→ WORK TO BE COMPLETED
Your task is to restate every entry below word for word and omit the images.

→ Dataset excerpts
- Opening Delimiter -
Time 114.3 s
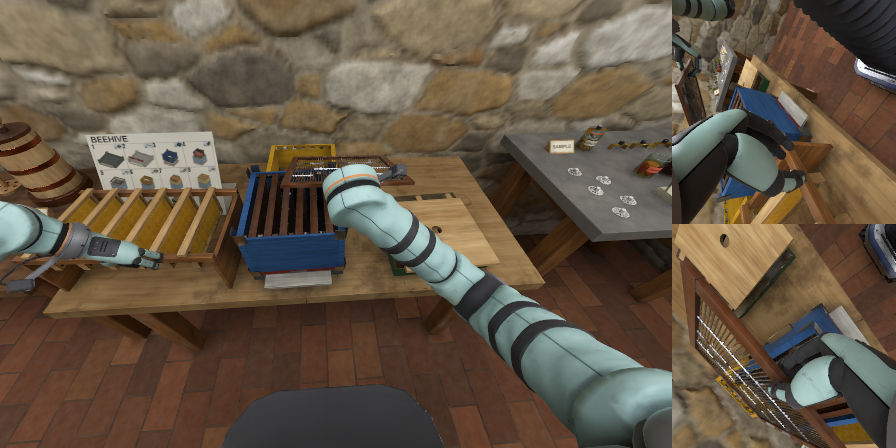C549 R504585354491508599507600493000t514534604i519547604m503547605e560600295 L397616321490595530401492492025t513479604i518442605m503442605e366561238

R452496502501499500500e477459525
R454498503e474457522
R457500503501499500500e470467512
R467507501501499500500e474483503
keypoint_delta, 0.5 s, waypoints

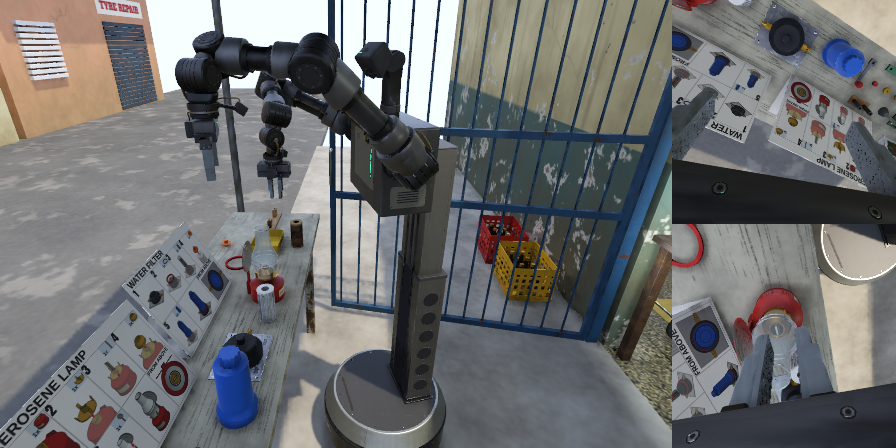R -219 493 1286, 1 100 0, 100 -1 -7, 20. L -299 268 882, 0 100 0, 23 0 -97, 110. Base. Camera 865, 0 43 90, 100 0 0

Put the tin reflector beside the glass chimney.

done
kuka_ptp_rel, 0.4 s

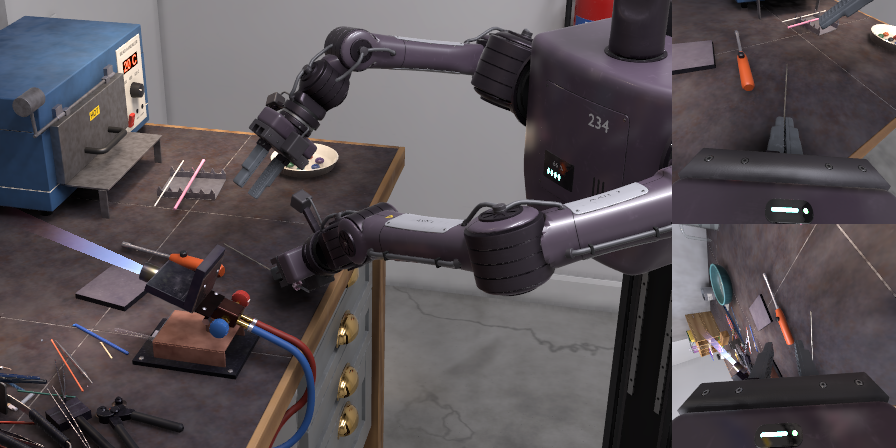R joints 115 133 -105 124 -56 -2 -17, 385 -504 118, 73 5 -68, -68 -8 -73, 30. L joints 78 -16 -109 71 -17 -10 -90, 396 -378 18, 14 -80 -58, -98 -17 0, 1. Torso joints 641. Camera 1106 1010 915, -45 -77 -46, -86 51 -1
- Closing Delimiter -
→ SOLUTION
Time 114.3 s
C549 R504585354491508599507600493000t514534604i519547604m503547605e560600295 L397616321490595530401492492025t513479604i518442605m503442605e366561238

R452496502501499500500e477459525
R454498503e474457522
R457500503501499500500e470467512
R467507501501499500500e474483503
keypoint_delta, 0.5 s, waypoints

R -219 493 1286, 1 100 0, 100 -1 -7, 20. L -299 268 882, 0 100 0, 23 0 -97, 110. Base. Camera 865, 0 43 90, 100 0 0

Put the tin reflector beside the glass chimney.

done
kuka_ptp_rel, 0.4 s

R joints 115 133 -105 124 -56 -2 -17, 385 -504 118, 73 5 -68, -68 -8 -73, 30. L joints 78 -16 -109 71 -17 -10 -90, 396 -378 18, 14 -80 -58, -98 -17 0, 1. Torso joints 641. Camera 1106 1010 915, -45 -77 -46, -86 51 -1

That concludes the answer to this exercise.